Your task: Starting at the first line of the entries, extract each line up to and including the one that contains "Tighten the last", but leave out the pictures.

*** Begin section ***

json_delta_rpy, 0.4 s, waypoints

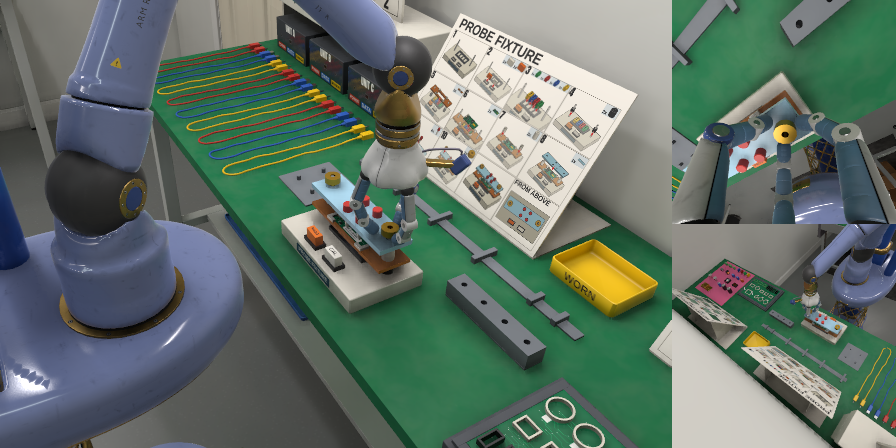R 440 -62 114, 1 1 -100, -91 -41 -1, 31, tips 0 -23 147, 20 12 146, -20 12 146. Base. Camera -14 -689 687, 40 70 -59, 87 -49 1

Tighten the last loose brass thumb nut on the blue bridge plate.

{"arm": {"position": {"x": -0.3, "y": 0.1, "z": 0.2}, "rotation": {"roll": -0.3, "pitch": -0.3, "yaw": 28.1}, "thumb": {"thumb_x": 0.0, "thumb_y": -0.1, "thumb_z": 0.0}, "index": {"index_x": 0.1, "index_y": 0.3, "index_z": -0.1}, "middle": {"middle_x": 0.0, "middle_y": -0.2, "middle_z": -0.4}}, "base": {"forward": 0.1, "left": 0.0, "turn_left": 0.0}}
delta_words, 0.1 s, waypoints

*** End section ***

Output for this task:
json_delta_rpy, 0.4 s, waypoints

R 440 -62 114, 1 1 -100, -91 -41 -1, 31, tips 0 -23 147, 20 12 146, -20 12 146. Base. Camera -14 -689 687, 40 70 -59, 87 -49 1

Tighten the last loose brass thumb nut on the blue bridge plate.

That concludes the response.